The side walls of chambers b and 7 are made with holes 10-12, the shape of which is adequate to the cross-sectional shape of the mold, the dimensions of the holes shrink from the side of the gas cutting 8 from 1.3 in the side wall of chamber 6 to 1.075 the width of the mold in the side wall of chamber 7. Conductor 10 -12 have the following dimensions, respectively; 260 .x X 1260 mm, 235 X 1235 mm, 215х1215 mm In this case, the side walls of chambers b and 7 form with the ingot surface along its perimeter gaps equal respectively to 30 mm, 17.5 mm and 7.5 mm. Due to these gaps, water from chamber 7 flows into holes 12 and 11. However, more water flows into the chamber b through the holes. 11, since it is larger in size ,. holes 12 and forms a correspondingly larger clearance around the perimeter of the ingot. From chamber b most of the water flows through the gap 10. Thus, directional movement of water is created in chambers b and 7 in the direction opposite to the ingot movement. The surface temperature of the ingot 18 before entering the chamber 6 is 1X-30 ° C, before entering the chamber is 7,500 ° C, at the exit from it is 80s. The water temperature at the outlet of the pipeline 15 is, at the entrance to the chamber b - 50 ° C, at the outlet of. it is 80 ° C.

In this example, the design features of chambers b and T remain the same as in premier 1. Specific water consumption is set to 6.0 ingot. The total water consumption from pipeline 15 is 650.

Example 3. In the process of continuous casting, a steel of grade 3 sp is fed into the mold and an ingot 18 of 150 x X 800 mm is pulled out of it at a speed of 1.2 m / min.

In this case, one chamber 7 is installed behind the secondary cooling zone bunker 1. The total solidification time of the ingot with a thickness of 150 mm is 7.0 minutes. The total residence time of each element of the surface of the ingot 18 in water, in chamber 7, is 0.5 times the time the ingot has completely solidified or 3.5 minutes. Thus, the length of chamber 7 is 4.2 m.

The side walls of the chamber 7 are made with holes 11 and 12, the shape of which is adequate to the cross-sectional shape of the mold, the dimensions of the holes

decreases in the direction of the gas cutter 8 from 1.2 width of the cross section of the mold in the side wall with hole 11 to 1.05 width of the same section in the side wall with hole 12. The holes 11 and 12 have the following dimensions, respectively, in mm and 158808 mm. The side walls of the chamber 7 form with the surface of the ingot 18 along its perimeter gaps equal to 15 and 4 mm, respectively. Due to these gaps, water from chamber 7 flows into holes 11 and 12. However, more flow out through hole 11, as it is larger than hole 12. This creates a directional movement of water in chamber 7 towards you. ingot movement.

The surface temperature of the ingot 18 in front of the entrance to the chamber 7 is as follows: at the outlet of it, it is eo ° C. The water temperature at the outlet of the pipeline 15 is 20 ° C, at the outlet through the opening 11 - 80 ° C, through the opening 12 - 50 ° C.

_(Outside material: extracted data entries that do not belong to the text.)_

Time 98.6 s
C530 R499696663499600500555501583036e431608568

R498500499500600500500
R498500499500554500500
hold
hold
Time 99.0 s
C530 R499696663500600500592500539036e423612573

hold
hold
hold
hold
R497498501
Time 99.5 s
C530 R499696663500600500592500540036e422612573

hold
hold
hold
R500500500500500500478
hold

In this example, the design features of chamber 7 remain the same as in 1 and 2 examples. Specific water consumption is set to 6.0 ingot. The total water flow from the pipeline 15 is equal to 470.

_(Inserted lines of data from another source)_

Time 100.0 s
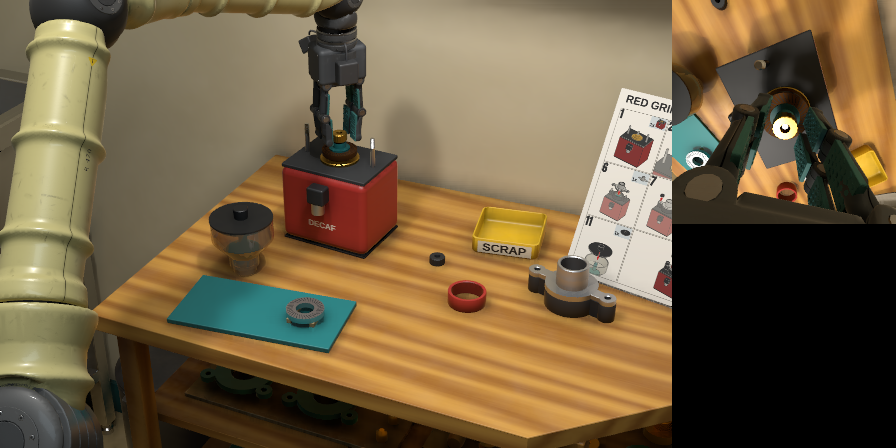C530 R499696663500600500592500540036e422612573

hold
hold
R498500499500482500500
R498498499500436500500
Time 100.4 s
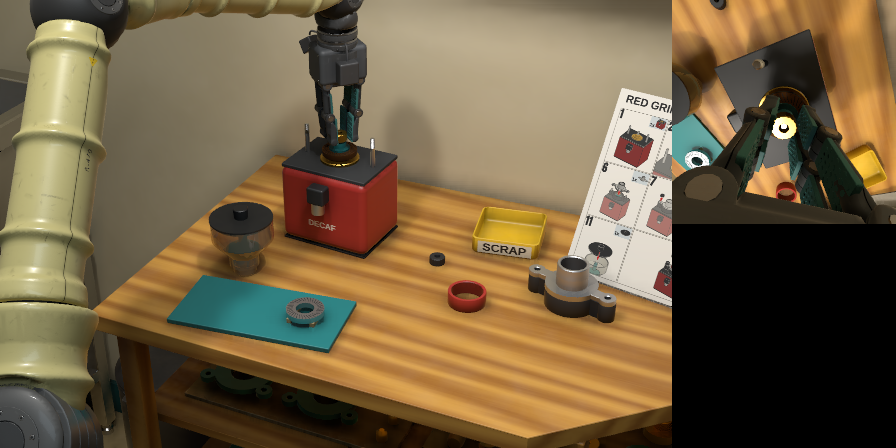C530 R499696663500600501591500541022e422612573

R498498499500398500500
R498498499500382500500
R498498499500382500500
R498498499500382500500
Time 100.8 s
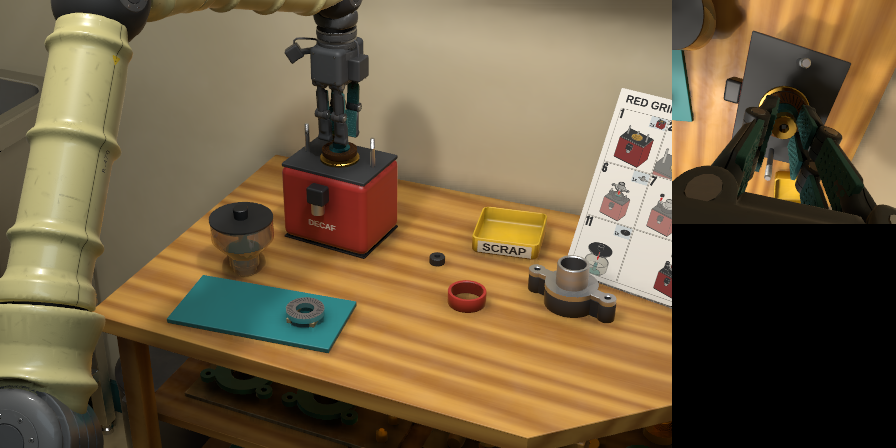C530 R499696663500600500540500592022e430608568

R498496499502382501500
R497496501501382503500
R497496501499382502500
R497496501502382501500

The application of the proposed installation allows to reduce the ingot rejects for internal and external cracks by 0.5%, and to reduce the cut of ingots by 0.8%.

Claims (1)

Invention Formula An installation for continuous casting of metals with a curvilinear technological axis, containing a crystallizer, supporting and guiding rollers located between them nozzles, a thickening cage, an accelerated cooling chamber, a gas cutting machine and a discharge roller table, which is designed to increase productivity and ingot quality. equipped with a roller table installed in the chamber of accelerated cooling, the chamber being divided into sections so that the length of each subsequent section of the chamber in the direction towards the crystallizer is longer by 30–40%, and the ingot openings for the ingot in sections are adequate in shape to the cross section of the mold and their thickness is reduced in the direction to the gas cutting from 1.2–1.4 to 1.05–1.1 to the cross section of the mold. Sources of information taken into account in the examination 1, Hermann E. Continuous casting. M., 1961, p. 646. AAAA / 7 FIG.